Any concerns about trivialities such as legroom or the ability to breathe would surely be forgotten, however, in the light – literally – of the Lagonda’s spectacular LED, touch-panel dashboard. The original plan was to have nothing as old-fashioned as knobs, switches or levers for the driver to operate. Instead, everything would be controlled electronically, using touch-sensitive ‘circles’ that detected the electrical resistance in a finger. In the event, the boffins at Cranfield Institute of Technology couldn’t get the system to work properly and an American outfit, Javelina Corporation of Texas, was subcontracted to sort it out. The cost of doing this was four times the estimated budget for the entire car.
By the time the first production cars started to trickle out to customers in 1978, slight compromises had been made to this sci-fi concept. Switch count had been reduced and there were now a mere 17 touch-switches on the dash, and a further 14 in the driver’s door, plus three rheostat knobs and a slide lever for ventilation. The practicalities of being able to drive the car safely had won out – slightly – over the idealistic dream.

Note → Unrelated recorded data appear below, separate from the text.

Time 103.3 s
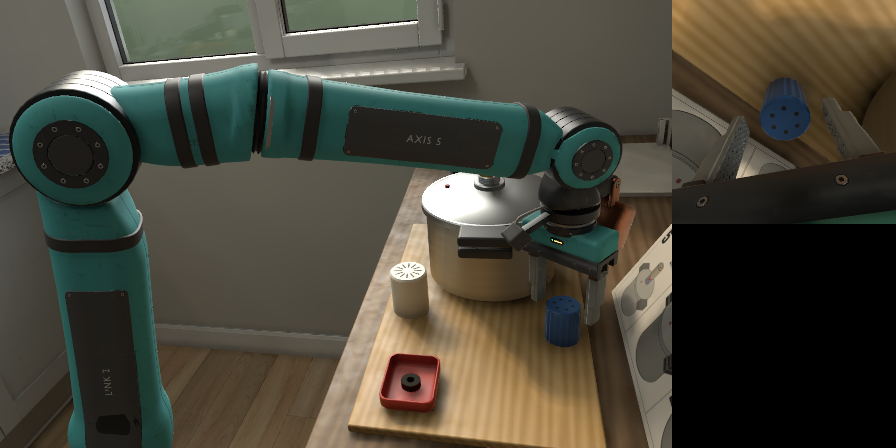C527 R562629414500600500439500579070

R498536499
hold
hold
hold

But did it work? Yes. And no. The concept was brilliant: all the usual dials are replaced with little red LED readouts – just like you’d find on a 1970s calculator – that display units or percentages. So, for example, the fuel level might be showing ‘80’ (percent) or the oil pressure ‘60’ (pounds per square inch). Speed and engine revolutions are also shown numerically, top right.
The drawback is that it can be quite difficult for the human brain to process such information at a glance while otherwise engaged in, say, not crashing a car. At least, so it seemed in the 1970s. You have to wonder whether today’s generations, weaned on a diet of touchscreens and apps, would find it such a problem. A test drive from Aston Martin Works in the fine Lagonda pictured here proves that it’s a strangely hypnotic experience. Oddly enough, there’s no touch-switch for the ignition: you actually have to turn a key.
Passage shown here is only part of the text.